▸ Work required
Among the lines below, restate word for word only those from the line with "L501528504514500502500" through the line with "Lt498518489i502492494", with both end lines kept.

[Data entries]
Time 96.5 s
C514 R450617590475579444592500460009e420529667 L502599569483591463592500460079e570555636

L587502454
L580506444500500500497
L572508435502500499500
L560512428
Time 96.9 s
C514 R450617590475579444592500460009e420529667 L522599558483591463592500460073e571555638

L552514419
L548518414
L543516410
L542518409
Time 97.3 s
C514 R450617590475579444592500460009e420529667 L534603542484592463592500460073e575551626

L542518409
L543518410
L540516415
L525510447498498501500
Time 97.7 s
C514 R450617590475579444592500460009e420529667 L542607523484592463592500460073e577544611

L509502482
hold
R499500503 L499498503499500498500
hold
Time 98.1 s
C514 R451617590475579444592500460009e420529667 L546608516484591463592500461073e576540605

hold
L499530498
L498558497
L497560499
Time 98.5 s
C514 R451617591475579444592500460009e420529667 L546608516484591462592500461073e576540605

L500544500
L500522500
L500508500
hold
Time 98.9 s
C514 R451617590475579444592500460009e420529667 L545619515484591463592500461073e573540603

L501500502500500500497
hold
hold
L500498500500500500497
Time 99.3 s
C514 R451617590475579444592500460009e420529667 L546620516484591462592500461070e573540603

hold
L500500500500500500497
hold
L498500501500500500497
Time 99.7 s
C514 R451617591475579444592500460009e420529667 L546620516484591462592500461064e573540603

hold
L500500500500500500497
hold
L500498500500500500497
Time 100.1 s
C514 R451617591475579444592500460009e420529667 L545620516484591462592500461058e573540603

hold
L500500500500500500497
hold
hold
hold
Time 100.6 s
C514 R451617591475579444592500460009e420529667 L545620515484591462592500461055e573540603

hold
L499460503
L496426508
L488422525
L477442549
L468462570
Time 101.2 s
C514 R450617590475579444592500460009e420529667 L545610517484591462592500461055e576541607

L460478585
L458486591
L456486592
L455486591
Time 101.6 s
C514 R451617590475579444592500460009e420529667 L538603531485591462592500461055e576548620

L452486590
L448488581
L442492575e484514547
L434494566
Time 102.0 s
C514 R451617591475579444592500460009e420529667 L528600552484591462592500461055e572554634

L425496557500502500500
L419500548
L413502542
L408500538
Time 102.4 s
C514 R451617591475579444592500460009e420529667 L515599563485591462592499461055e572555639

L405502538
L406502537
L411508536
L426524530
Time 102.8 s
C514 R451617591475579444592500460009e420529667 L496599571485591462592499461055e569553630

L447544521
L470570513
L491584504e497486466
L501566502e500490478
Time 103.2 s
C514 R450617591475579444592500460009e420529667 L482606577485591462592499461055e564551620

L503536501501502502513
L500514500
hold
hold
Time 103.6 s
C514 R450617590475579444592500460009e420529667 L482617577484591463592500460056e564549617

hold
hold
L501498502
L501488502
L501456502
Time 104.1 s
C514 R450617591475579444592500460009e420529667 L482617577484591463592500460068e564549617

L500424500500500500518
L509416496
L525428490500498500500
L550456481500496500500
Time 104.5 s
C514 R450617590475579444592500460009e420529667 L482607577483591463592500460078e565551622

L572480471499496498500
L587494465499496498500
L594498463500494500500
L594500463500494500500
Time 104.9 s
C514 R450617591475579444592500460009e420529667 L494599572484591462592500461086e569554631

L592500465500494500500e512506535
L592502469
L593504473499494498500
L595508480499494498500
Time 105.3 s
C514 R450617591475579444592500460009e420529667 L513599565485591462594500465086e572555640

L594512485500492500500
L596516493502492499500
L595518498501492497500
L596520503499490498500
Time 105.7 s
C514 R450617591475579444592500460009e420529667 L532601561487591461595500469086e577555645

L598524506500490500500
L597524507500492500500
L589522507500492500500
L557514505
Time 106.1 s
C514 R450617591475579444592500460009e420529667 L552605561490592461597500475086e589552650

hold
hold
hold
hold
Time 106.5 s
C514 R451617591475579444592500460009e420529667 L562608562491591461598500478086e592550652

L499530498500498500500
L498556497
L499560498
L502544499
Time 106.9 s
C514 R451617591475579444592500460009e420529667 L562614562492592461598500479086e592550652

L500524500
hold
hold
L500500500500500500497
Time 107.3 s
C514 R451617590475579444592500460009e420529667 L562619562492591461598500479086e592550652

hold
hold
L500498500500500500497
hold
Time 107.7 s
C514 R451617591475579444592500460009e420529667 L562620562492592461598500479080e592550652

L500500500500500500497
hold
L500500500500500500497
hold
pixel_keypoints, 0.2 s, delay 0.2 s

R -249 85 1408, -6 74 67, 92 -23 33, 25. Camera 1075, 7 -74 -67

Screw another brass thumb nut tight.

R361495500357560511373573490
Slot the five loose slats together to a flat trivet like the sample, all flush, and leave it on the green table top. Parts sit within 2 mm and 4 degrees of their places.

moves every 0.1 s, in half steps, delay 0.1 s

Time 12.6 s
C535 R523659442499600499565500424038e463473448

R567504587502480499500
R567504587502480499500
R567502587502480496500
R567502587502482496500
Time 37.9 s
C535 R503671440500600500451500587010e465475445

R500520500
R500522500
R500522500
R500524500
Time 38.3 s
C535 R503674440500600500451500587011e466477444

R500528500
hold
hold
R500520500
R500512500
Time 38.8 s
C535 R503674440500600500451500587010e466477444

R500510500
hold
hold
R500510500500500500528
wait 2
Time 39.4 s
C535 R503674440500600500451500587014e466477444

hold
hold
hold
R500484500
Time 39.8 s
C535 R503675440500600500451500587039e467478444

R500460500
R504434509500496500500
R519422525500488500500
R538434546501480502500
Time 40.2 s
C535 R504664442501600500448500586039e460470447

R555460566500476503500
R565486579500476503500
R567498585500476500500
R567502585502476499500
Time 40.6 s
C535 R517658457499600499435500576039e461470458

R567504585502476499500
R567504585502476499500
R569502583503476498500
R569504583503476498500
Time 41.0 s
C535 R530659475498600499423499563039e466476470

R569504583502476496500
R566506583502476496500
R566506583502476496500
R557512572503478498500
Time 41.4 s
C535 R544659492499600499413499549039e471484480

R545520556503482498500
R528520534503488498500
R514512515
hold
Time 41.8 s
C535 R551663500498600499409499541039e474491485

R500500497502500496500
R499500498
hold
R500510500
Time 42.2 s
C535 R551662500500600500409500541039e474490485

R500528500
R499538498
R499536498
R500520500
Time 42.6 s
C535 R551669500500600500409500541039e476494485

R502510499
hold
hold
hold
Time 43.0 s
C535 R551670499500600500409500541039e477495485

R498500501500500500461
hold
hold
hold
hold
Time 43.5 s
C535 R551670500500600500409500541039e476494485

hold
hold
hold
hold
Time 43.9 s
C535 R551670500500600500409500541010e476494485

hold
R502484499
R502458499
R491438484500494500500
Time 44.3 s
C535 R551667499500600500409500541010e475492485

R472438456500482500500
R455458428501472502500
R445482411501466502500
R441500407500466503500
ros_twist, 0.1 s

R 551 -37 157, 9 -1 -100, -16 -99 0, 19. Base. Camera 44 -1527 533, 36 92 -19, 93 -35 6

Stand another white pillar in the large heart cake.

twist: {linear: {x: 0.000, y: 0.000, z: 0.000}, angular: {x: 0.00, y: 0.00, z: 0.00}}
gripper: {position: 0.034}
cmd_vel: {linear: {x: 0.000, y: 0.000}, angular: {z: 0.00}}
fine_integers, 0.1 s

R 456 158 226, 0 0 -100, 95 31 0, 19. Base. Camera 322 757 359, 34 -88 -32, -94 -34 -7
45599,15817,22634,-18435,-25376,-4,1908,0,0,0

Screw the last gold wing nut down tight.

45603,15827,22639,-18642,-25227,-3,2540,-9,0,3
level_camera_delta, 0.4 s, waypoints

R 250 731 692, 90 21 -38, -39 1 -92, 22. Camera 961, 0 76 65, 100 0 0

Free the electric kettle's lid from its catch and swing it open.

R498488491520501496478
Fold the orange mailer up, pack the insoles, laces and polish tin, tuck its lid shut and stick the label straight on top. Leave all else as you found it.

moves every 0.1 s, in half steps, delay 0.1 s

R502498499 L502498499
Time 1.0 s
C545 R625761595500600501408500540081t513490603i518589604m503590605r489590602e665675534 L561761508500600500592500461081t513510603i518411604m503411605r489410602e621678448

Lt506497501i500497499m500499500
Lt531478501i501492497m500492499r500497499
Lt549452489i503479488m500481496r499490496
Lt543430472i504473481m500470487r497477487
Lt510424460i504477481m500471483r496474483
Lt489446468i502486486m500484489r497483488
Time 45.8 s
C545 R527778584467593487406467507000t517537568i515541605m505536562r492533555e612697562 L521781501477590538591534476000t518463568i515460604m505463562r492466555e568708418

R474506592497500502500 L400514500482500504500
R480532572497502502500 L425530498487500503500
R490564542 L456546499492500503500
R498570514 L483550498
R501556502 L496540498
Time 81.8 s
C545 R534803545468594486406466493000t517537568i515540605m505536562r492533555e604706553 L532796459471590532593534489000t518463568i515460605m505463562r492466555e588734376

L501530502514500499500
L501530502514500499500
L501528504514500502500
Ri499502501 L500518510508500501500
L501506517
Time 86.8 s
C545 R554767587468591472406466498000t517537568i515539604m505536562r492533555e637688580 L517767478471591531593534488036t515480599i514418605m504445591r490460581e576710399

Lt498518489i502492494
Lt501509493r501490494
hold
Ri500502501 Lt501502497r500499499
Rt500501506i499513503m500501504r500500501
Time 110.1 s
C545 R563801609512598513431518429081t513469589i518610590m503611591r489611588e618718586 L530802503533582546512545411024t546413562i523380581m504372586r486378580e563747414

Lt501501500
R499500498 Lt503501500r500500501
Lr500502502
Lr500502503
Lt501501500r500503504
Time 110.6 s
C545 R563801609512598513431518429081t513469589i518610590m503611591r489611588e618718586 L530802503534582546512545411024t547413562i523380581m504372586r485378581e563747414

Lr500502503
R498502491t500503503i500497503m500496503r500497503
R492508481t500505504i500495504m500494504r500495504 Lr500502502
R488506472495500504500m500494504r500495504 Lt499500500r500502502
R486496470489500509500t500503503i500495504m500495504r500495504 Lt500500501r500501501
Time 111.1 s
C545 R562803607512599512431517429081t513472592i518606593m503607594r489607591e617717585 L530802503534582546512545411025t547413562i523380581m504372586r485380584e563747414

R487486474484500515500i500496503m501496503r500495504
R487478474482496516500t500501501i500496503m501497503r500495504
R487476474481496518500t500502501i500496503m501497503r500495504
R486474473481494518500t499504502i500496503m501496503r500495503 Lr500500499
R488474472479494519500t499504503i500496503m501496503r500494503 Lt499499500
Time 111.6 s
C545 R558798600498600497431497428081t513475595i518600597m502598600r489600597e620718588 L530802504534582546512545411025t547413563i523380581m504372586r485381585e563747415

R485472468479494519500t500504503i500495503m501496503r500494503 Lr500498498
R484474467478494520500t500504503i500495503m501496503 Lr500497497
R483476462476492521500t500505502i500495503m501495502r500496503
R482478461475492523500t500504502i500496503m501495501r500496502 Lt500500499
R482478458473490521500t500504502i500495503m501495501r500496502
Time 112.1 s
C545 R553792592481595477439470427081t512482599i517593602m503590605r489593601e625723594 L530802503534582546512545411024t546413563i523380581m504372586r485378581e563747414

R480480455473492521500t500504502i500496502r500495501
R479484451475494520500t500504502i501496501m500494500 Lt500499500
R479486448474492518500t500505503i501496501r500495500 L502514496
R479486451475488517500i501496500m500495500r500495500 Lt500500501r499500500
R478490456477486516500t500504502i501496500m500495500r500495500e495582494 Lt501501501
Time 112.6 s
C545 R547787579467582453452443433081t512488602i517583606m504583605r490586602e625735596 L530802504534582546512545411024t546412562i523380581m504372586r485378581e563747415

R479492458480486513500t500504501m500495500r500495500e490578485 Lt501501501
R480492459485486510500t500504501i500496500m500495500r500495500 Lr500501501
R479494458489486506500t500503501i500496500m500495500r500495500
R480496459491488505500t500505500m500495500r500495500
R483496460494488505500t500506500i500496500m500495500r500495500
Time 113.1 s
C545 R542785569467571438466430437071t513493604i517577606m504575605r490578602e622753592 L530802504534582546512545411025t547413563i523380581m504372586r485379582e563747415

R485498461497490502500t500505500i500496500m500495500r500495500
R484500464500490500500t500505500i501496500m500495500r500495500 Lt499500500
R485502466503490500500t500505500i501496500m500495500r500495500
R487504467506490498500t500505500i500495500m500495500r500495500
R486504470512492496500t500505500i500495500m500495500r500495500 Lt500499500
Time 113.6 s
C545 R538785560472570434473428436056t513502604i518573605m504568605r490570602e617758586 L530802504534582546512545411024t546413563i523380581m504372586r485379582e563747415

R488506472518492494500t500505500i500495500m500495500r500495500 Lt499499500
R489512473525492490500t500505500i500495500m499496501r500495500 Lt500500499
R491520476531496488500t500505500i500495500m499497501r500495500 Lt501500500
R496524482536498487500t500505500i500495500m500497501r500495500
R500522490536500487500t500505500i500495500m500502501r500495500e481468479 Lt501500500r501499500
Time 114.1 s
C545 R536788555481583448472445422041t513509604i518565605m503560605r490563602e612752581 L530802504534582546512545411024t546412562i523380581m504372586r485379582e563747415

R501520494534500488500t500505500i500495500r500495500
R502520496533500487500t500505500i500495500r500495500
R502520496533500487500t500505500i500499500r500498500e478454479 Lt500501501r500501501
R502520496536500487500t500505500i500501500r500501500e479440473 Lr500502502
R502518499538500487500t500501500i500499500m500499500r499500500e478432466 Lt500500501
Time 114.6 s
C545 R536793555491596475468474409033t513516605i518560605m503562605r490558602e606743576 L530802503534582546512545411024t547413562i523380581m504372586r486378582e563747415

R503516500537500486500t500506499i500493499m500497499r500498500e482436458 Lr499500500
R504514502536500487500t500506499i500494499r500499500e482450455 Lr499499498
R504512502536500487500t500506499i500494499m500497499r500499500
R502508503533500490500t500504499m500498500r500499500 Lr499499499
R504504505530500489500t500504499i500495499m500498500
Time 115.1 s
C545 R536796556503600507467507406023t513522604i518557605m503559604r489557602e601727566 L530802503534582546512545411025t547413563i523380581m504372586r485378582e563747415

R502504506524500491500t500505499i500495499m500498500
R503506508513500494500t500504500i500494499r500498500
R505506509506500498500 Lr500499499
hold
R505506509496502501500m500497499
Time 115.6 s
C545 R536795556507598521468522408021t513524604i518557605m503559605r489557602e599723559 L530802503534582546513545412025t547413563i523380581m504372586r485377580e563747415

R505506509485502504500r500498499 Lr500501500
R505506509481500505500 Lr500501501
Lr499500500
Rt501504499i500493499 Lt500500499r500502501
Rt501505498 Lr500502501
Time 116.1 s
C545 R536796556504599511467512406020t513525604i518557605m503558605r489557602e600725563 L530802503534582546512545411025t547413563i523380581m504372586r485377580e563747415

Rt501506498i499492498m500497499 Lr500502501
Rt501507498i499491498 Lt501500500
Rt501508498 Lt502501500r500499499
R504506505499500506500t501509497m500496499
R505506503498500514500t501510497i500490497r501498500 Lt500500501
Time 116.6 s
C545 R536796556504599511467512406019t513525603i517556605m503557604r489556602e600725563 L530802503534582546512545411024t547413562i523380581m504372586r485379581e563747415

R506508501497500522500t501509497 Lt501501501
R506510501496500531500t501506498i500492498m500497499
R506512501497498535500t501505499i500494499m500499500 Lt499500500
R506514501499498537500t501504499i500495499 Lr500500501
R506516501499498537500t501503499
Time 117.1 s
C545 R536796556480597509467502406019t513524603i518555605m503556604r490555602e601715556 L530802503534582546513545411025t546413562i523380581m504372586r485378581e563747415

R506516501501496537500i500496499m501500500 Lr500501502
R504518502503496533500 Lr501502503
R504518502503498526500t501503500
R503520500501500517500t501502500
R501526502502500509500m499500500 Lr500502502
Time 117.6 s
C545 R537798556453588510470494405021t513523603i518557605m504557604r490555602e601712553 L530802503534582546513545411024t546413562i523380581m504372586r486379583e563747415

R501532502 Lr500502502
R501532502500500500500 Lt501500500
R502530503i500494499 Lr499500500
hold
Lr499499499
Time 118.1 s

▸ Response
L501528504514500502500
Ri499502501 L500518510508500501500
L501506517
Time 86.8 s
C545 R554767587468591472406466498000t517537568i515539604m505536562r492533555e637688580 L517767478471591531593534488036t515480599i514418605m504445591r490460581e576710399

Lt498518489i502492494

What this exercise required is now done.